Chest compressions? The last thing I remembered was running. “Why were you doing chest compressions?”
“You had no pulse. You inhaled too much dust.” Kalan looked like he was confessing to a murder. “But the doctors say your healing rate is faster than normal.”
“Faster than normal?” I asked. “Why?”
Kalan once again had an odd expression on his face. One I couldn’t read at all. He pursed his lips together and then answered, “I thought I’d lost you. I’d been doing compressions for so long… and then I broke your rib on top of it. I… I was sure it was over.” His voice broke, and he completed his words in a near-whisper. “One of my tears fell into your eye, and then everything changed. You started to heal.”

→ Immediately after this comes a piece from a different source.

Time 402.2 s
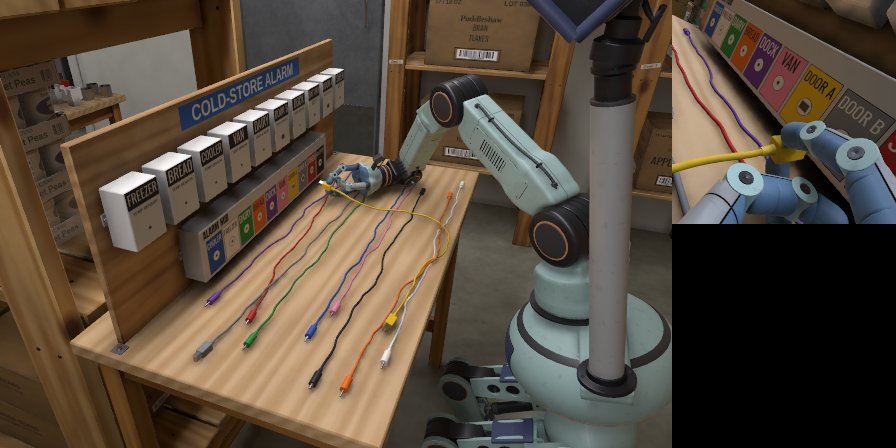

“The tears? Mine burn you and yours heal me?” I could hardly believe it.
Kalan nodded. “Apparently, yes.”
I shook my head. How was this possible? What more could Kalan do that we didn’t know about? What more could I do? My tears burned him, but why?
“Thank you.” I grabbed his hand and squeezed.
His Adam’s apple bobbed in his throat and he blinked rapidly, his eyes glassy. “You’re welcome.” He smiled and his entire demeanor changed. “Anytime.”
“There are so many unanswered questions. Are we ever going to get answers?” I asked. It was a rhetorical question, but it had to be raised.